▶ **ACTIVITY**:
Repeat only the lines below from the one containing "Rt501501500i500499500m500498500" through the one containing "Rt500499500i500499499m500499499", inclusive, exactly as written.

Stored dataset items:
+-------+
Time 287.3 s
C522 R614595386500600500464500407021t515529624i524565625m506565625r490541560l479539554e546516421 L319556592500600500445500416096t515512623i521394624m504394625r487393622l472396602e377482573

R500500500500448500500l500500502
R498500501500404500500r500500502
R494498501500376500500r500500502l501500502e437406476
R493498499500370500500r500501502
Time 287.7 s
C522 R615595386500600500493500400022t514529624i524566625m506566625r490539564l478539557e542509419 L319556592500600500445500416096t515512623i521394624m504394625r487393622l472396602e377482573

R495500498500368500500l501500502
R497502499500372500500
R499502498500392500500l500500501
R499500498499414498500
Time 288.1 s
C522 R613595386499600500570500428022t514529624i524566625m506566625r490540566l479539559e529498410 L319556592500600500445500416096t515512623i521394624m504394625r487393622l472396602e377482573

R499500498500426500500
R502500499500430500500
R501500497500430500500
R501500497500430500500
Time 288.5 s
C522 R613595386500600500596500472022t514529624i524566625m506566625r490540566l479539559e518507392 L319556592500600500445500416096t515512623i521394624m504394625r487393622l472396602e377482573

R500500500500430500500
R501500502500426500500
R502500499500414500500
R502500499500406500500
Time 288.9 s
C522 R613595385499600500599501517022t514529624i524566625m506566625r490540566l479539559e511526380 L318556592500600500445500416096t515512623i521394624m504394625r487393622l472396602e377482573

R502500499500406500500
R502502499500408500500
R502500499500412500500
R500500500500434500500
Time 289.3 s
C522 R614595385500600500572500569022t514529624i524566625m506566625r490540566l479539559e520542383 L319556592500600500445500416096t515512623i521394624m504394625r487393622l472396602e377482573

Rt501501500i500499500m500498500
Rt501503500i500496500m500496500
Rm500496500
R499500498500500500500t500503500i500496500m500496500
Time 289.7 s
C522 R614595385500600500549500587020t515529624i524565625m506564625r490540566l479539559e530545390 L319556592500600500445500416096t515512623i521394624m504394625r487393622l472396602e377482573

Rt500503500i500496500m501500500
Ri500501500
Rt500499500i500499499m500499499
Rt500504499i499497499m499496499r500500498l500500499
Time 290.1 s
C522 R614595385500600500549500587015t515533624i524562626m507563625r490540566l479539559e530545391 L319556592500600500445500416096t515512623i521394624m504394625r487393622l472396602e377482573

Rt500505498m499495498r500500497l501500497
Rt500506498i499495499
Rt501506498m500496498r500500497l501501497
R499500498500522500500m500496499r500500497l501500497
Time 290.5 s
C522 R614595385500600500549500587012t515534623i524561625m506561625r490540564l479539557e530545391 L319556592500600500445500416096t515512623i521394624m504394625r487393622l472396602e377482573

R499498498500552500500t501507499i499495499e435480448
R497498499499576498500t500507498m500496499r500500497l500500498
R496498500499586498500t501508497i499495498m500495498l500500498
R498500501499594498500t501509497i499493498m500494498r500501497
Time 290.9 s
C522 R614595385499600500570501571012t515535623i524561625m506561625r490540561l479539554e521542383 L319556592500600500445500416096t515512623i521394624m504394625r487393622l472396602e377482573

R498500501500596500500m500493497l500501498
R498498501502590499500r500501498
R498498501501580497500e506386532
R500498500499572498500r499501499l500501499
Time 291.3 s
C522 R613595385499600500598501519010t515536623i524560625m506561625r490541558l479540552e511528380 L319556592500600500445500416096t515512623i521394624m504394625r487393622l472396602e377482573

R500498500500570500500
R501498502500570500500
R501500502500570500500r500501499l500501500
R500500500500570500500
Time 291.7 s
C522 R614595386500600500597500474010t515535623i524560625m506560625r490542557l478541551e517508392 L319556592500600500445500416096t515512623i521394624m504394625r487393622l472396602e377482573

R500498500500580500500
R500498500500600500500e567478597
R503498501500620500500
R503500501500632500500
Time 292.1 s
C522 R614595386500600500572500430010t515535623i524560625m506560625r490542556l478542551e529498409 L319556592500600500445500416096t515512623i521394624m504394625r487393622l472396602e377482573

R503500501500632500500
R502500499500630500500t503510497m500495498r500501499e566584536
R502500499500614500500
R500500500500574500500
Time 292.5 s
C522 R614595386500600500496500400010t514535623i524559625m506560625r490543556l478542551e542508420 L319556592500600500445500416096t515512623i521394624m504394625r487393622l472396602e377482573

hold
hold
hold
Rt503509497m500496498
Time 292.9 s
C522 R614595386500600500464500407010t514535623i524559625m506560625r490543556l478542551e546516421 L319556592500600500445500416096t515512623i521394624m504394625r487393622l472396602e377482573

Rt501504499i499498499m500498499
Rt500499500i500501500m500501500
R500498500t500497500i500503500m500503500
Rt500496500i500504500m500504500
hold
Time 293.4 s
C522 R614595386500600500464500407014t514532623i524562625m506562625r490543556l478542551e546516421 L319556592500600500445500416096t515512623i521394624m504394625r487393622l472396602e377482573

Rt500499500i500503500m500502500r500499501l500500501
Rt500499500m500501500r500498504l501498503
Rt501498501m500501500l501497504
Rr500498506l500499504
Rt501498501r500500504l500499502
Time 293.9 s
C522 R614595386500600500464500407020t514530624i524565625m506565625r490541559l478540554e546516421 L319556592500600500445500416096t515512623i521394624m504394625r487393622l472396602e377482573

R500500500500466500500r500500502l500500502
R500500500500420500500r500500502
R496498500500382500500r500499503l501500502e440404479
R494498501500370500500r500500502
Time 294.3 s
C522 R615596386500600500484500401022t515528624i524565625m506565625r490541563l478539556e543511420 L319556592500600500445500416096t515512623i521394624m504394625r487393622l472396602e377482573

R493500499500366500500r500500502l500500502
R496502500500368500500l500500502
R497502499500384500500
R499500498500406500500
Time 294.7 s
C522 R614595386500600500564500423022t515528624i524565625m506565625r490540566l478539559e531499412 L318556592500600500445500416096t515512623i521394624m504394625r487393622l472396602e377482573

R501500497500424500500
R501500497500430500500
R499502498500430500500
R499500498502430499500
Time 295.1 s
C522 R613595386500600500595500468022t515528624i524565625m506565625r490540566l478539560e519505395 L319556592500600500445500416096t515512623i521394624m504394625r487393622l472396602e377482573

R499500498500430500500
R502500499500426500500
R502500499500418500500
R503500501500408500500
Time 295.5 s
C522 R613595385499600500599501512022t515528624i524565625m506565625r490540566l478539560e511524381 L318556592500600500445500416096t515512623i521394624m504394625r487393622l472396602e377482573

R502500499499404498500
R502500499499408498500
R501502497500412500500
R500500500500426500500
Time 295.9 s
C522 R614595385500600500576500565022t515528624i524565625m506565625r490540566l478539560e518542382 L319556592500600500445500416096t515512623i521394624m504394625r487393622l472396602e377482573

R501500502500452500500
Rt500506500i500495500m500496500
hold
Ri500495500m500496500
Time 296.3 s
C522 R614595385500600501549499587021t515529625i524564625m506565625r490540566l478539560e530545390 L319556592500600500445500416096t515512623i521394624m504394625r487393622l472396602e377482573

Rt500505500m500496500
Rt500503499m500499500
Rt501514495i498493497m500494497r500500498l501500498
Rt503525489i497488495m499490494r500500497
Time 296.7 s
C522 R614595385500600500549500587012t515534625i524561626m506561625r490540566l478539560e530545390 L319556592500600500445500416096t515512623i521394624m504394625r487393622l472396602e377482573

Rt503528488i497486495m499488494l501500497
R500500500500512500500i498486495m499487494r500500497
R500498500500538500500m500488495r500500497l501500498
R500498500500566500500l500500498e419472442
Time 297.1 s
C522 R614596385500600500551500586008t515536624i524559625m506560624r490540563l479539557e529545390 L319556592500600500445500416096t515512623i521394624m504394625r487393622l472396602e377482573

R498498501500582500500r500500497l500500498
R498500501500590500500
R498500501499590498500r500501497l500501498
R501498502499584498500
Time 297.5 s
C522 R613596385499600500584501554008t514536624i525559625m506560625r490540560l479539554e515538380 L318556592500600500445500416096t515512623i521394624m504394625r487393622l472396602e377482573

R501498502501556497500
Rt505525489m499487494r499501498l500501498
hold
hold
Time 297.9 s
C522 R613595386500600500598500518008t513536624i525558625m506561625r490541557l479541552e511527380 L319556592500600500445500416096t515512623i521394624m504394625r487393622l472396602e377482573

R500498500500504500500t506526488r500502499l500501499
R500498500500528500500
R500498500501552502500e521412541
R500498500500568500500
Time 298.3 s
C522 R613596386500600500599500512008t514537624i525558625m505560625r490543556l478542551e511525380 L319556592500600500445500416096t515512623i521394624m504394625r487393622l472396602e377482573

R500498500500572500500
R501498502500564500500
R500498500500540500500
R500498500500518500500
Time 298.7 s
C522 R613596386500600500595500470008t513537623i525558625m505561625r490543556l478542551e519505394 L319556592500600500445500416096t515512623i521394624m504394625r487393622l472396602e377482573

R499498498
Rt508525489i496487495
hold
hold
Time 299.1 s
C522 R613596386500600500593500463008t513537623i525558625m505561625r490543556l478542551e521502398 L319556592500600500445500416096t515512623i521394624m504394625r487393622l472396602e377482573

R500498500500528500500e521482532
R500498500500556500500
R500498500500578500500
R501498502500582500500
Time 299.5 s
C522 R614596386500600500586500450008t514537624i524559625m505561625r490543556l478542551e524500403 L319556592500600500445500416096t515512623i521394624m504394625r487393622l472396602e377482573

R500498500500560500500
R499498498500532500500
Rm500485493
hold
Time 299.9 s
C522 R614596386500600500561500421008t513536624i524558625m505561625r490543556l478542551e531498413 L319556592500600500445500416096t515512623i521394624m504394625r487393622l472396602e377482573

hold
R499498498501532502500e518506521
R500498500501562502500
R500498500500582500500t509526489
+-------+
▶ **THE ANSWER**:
Rt501501500i500499500m500498500
Rt501503500i500496500m500496500
Rm500496500
R499500498500500500500t500503500i500496500m500496500
Time 289.7 s
C522 R614595385500600500549500587020t515529624i524565625m506564625r490540566l479539559e530545390 L319556592500600500445500416096t515512623i521394624m504394625r487393622l472396602e377482573

Rt500503500i500496500m501500500
Ri500501500
Rt500499500i500499499m500499499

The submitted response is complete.